Артем тяжело вздохнул и не стал пререкаться. Ближе к ночи голова опять разболелась, и Артем твердо решил сходить к врачу. Головными болями он никогда не страдал, и внезапные приступы мигрени всерьез его обеспокоили. Вот только разберется с делами и обязательно сходит. ТЭЦ в эту ночь ревела особенно сильно.

∗ ∗ ∗

Последующие дни потекли вяло и не запомнились абсолютно ничем. Пестрящий цифрами рабочий компьютер, перекусы в столовой, сиденье на скамейке в обшарпанном сквере. Редкие солнечные деньки перемежались с тягучей дождливой порой, возвещающей приход октября. Артем разрывался между рутиной и оформлением наследства, которое тянулось мучительно долго, цепляясь за всевозможные бюрократические крючки. Приводил в порядок квартиру. Правда разбирать комнату бабушки рука так и не поднялась, зато он выкинул явный хлам, а кое-что даже продал. Жизнь завертелась своим чередом, оттесняя на задний план и боль утраты и Юшку и ямы в лесу, становясь такой, какой и должна быть – спокойной, немного скучной. Даже голова почти не болела, оттого и к врачу идти не пришлось. Такой исход Артема вполне устраивал.

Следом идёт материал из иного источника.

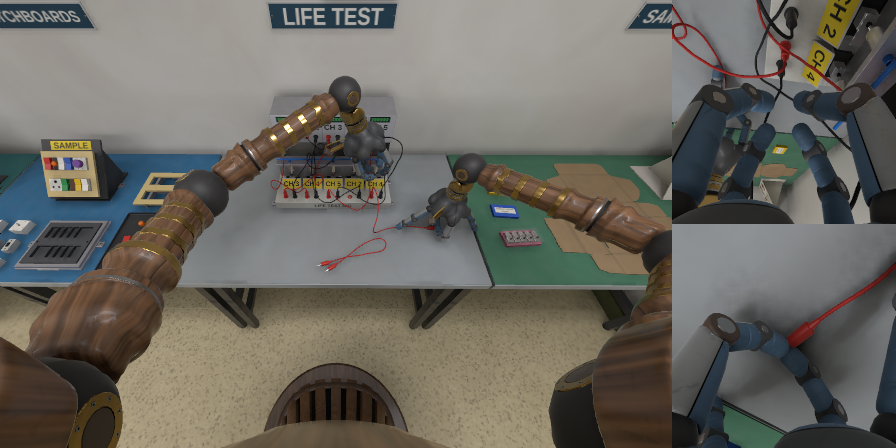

Беспокоили только ночи, в которые Артем подолгу не мог уснуть – ТЭЦ стала реветь уже в темноте. Он пробовал куда-то звонить, даже писал жалобы, но потом просто махнул рукой. Оставалось обкладывать подушками голову и только далеко за полночь забываться тревожным сном.

Борис, как и всегда, ворвался внезапно и не поздоровавшись, когда Артем тыкнул зеленый кружок на дисплее жужжащего телефона.

– Слыхал про попа?

– Какого еще попа?

– А я не знаю, как его звать, но ты его видел. Он вроде на похоронах был… – Боря понизил голос.

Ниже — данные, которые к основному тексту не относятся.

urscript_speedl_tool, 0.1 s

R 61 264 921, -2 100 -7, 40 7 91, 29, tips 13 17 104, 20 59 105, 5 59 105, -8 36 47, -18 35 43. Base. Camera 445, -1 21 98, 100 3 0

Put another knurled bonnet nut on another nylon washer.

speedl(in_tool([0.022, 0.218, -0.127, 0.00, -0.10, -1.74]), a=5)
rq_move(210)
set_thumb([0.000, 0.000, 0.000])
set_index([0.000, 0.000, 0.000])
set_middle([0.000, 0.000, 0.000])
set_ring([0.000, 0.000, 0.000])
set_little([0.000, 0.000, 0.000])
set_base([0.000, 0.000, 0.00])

– Отец Дмитрий? А что с ним?

– Да в этом городе все вдруг головой поехать решили. Приходи завтра, поглядим. Офигеешь. – Боря назвал адрес, который показался смутно знакомым. Вроде бы дачный поселок – идти совсем близко.

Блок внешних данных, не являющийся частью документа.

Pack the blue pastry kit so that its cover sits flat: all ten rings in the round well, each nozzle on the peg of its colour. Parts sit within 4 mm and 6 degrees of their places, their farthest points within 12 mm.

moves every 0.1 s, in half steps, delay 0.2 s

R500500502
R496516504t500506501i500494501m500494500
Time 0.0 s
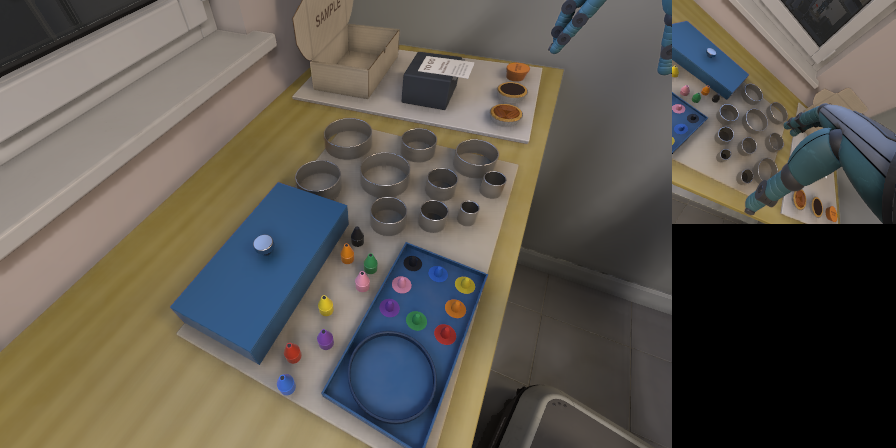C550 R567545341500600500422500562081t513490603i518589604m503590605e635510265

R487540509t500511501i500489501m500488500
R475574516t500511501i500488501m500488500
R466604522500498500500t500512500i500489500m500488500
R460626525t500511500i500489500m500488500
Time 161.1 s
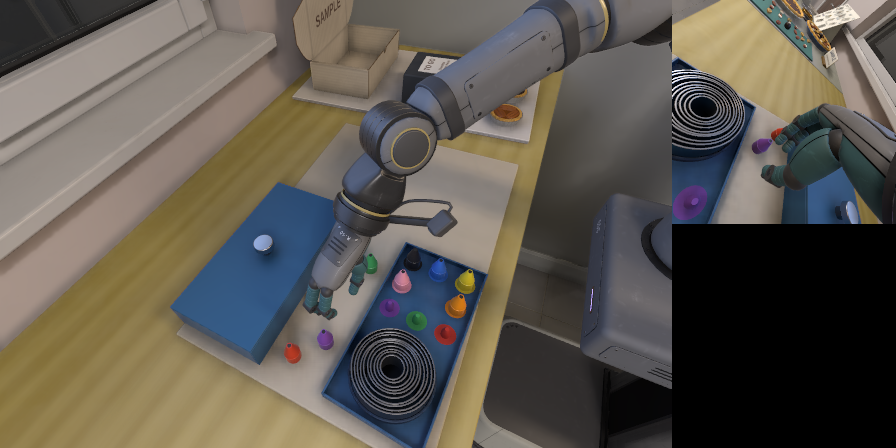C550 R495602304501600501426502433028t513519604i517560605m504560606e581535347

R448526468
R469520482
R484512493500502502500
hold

– Опять тащишь меня по слякоти и говну. Ты бы хоть намекнул, что там?

– Да не, тут лучше самому. Завтра увидишь.

Разговор закончился, но выдержав небольшую паузу, Артем все же добавил:

– Слушай, Борь, а ты слышишь, как ТЭЦ ночью гудит?

Борис помолчал. Затем ответил, и Артему показалось, что в его голосе проскальзывали нервные нотки.

– Ну, может и шумит иногда. Она всегда шумит, сколько лет уже. А чего такое? Чего спрашиваешь?

– Да нет… это я просто.

Боря хотел сказать что-то еще, но Артем положил трубку.

До места и правда, оказалось недалеко. Стык крохотной улицы в пару панелек, и разбитой грунтовки, уходившей в чадящий трубами частный сектор. Дачный поселок был там же, только чуть дальше. Улица была почти что пуста, только у перекрестка встретился забулдыга, избивающий авоськой фонарный столб. Артем осторожно его обошел. Дым из барачных труб щекотал ноздри.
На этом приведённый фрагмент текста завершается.